Ablation study for ShallowNet

To evaluate ShallowNet, we conduct experiments with several settings, including batch normalization (BN), dropout, and data augmentation. As listed in Table 4, the accuracy of manual recognition is 98.84%. Although the accuracy of manual recognition is very high, the automation degree is low, which is not conducive to information extraction. For the simplest ShallowNet (only convolution, pooling and full connection operation), the test accuracy on GTSRB is 95.89%. While it does not work better than manual recognition, it has higher automation degree and faster forward propagation speed (it only takes 3.6 ms on average to detect an image in CPU mode).

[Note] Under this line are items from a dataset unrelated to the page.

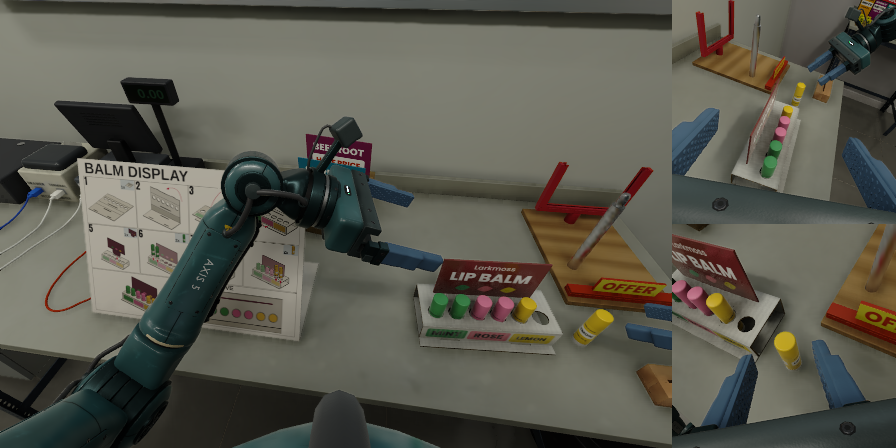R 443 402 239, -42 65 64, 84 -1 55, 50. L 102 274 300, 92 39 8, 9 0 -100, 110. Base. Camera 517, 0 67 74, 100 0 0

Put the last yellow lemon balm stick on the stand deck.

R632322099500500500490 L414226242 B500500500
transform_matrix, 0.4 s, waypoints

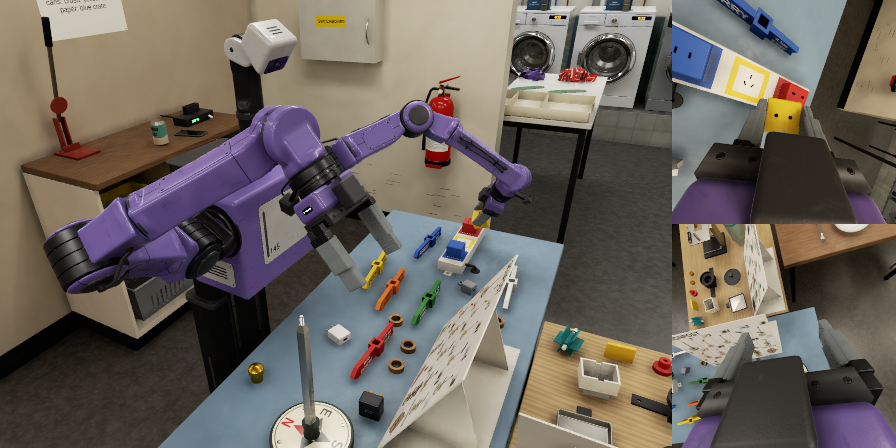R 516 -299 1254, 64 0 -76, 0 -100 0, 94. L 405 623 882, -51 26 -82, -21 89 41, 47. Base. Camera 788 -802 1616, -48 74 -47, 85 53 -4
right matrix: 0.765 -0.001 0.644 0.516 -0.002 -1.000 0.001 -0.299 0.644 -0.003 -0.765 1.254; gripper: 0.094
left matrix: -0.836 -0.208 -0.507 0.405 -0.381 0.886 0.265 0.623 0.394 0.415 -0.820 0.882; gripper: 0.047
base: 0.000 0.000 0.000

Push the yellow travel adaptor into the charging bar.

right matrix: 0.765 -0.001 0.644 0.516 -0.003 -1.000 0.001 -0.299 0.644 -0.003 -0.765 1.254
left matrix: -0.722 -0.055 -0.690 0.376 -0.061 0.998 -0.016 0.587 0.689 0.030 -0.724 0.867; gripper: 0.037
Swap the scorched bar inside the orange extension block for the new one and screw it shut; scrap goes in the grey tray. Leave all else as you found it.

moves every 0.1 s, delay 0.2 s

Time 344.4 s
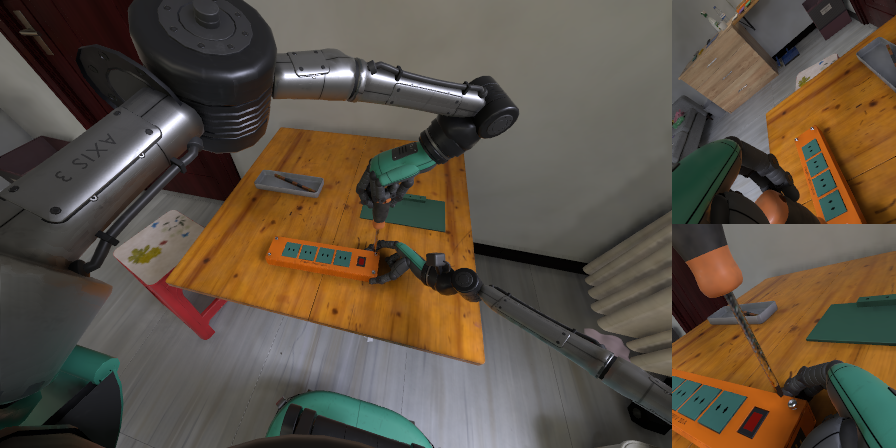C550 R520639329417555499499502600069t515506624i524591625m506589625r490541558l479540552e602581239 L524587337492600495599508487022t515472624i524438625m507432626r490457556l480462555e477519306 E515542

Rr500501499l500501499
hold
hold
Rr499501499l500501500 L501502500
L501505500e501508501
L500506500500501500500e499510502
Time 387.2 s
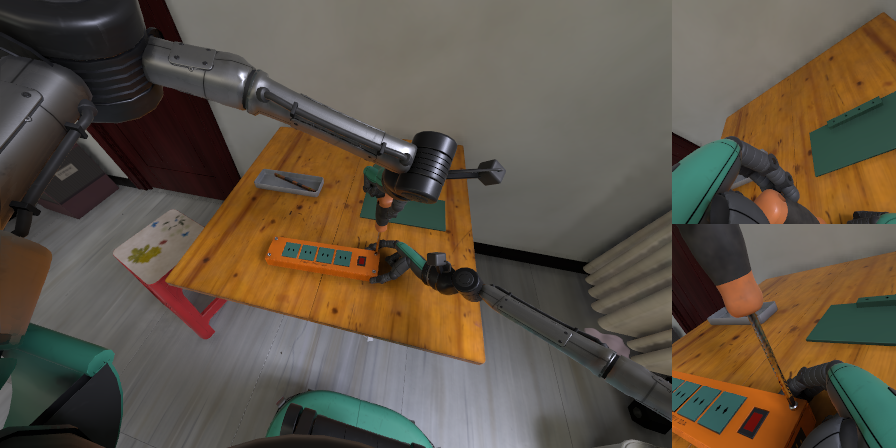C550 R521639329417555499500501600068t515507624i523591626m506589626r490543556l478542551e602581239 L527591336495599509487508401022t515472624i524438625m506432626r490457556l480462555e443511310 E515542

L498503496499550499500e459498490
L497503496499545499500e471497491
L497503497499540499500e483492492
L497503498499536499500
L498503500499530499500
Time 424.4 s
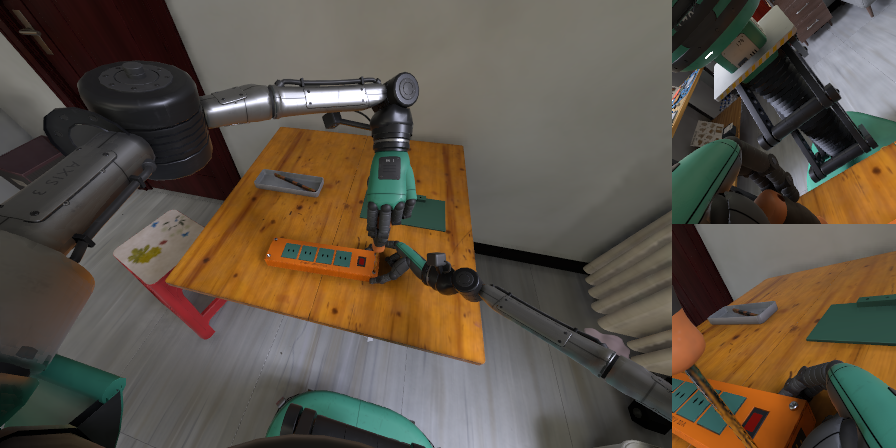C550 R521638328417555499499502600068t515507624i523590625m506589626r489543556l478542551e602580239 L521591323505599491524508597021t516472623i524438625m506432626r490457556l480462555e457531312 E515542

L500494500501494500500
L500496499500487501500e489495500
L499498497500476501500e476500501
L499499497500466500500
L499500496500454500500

Table 4 Investigation of ShallowNet with different settings. ‘Drop’, ‘BN’ and ‘Aug’ represent dropout, batch normalization and data augmentation, respectively

Even though the ShallowNet structure is very simple, the number of neurons in the fully-connected layer is large, which may lead to overfitting to some extent. Hence, we introduce dropout at the first fully-connected layer and successfully increase accuracy by nearly 1.6%. Besides, batch normalization is adopted in ShallowNet_Drop to reduce the difference in the distribution of original data, and to help speed up the convergence of training. ShallowNet_BN_Drop has a similar performance to manual recognition. Finally, we explore whether data augmentation improves the accuracy of the model or not, and augment the data on ShallowNet_BN_Drop. It achieves the accuracy of 99.52% on the testing set, which surpasses the accuracy of manual recognition, and increases by over 1% compared to ShallowNet_BN_Drop. Through this experiment, it can be proved that data augmentation is very critical to improve the accuracy of the model. Figure 13 shows several examples.

Fig. 13
figure 13

Examples of traffic sign classification results based on ShallowNet

4.4 Localization of traffic lights and signs

In this subsection, we apply the method introduced in Section 3.3 for locating the traffic signs and lights based on ATBT and urban rules. The experimented image sequences are merged from multiple image sequences according to their geolocations and meanwhile, misaligned images are corrected using Structure from Motion (SfM). Each image sequence refers to a trajectory of a volunteer user traveling along the road; and, over time, the same road segment may be covered by multiple sequences that are uploaded by different volunteers. One hundred intersections with four or three branches are tested in the experiment, with over 350 image sequences and more than 3400 images.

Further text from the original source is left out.